Exploring the purification, characterization, and industrial applications of Exopolysaccharide (EPS) from Bacillus amyloliquefaciens strain BDIFST240014

Background: Exopolysaccharides (EPS) derived from microbial sources hold great promise for various industrial applications due to their biodegradability and diverse biological activities.

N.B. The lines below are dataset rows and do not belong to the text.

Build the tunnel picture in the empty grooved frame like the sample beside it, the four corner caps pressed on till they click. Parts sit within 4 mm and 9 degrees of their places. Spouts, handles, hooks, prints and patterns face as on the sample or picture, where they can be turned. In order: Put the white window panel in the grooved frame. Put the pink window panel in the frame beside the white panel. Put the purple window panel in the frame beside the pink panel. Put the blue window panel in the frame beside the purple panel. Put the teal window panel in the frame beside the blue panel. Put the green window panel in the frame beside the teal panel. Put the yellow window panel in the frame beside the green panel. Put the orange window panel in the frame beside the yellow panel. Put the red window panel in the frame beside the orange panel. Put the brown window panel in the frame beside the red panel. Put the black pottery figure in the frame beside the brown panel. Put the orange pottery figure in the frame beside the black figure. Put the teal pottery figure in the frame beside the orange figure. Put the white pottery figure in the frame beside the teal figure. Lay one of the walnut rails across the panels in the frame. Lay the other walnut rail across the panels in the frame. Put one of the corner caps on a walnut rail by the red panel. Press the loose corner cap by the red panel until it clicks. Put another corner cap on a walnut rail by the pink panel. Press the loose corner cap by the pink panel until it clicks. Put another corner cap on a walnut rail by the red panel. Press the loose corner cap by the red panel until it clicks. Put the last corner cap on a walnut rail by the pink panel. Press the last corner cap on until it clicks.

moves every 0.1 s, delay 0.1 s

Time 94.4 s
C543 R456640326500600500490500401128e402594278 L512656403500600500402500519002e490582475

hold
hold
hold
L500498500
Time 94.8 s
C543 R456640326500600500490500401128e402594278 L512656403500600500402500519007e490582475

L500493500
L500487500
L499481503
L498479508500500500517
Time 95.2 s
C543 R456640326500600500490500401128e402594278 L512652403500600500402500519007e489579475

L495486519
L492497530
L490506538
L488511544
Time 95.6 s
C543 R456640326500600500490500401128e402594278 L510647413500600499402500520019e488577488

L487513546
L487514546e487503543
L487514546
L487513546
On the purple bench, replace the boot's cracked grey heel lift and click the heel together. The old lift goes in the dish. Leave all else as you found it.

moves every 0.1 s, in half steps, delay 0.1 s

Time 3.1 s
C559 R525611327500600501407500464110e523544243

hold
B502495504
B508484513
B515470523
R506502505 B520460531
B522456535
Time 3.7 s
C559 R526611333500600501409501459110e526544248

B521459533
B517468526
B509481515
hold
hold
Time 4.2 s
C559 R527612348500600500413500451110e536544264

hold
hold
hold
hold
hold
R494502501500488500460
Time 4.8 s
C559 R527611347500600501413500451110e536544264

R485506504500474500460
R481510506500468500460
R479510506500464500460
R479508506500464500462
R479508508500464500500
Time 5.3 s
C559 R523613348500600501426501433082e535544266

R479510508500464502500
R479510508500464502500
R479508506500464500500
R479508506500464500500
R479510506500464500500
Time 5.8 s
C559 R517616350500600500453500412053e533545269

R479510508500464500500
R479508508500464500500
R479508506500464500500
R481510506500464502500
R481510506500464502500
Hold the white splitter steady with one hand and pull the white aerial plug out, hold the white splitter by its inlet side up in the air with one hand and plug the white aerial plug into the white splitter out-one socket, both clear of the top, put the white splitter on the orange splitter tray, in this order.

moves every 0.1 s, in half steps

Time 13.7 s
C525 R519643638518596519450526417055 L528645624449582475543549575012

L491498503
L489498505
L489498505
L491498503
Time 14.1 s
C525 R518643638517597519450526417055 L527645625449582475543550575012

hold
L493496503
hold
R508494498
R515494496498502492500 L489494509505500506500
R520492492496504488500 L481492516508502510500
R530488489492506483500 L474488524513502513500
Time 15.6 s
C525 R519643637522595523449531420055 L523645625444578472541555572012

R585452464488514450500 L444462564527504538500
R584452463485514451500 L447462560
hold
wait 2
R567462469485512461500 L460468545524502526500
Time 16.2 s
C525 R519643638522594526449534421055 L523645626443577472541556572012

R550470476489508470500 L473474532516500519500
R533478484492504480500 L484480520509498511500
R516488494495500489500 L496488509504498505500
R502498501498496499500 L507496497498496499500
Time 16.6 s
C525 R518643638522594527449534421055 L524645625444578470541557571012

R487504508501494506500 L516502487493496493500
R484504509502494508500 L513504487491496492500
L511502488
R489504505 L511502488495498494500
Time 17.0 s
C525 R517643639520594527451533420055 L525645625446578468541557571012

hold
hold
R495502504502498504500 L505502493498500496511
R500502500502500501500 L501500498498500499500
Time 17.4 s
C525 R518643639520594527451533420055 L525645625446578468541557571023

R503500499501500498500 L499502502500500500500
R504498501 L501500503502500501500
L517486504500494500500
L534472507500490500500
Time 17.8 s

Methods and results: In this study, EPS was isolated and characterized from Bacillus amyloliquefaciens strain BDIFST240014, a Gram-positive bacterium known for its robust EPS production. Taxonomic classification was confirmed through 16 S rRNA gene sequencing. We optimized the growth conditions for EPS production, yielding a maximum of approximately 74.81 mg/L after 48 h of incubation at 37 °C. UV-vis and FTIR spectroscopy were used to characterize the EPS, revealing key functional groups indicative of its polysaccharide nature. The EPS contained total carbohydrate and protein contents of 841.234 µg/5 mg and 630.54 µg/5 mg, respectively, along with a potent water holding capacity (WHC) of 103.31% and oil holding capacity (OHC) of 106.78%, underscoring its potential as a multifunctional biopolymer. Antimicrobial assays demonstrated significant activity against both Gram positive and Gram negative pathogens, including S. aureus, B. subtilis, E. coli, and S. typhi. Antioxidant assays confirmed its potent DPPH radical scavenging activity (71.52%) and Fe³⁺ reducing capacity. Furthermore, emulsification studies showed its efficacy with various oils (coconut oil, soybean oil, sunflower oil, olive oil) and a hydrocarbon (n-hexane), with the highest emulsification indices (E1 and E24) of 60.78% and 60.39%, respectively, against coconut and sunflower oils. Notably, the EPS selectively promoted the growth of probiotic strains while not enhancing the growth of pathogenic bacteria, highlighting its prebiotic potential.

Conclusions: These findings suggest that EPS from B. amyloliquefaciens BDIFST240014 is a promising candidate for diverse industrial and biomedical applications.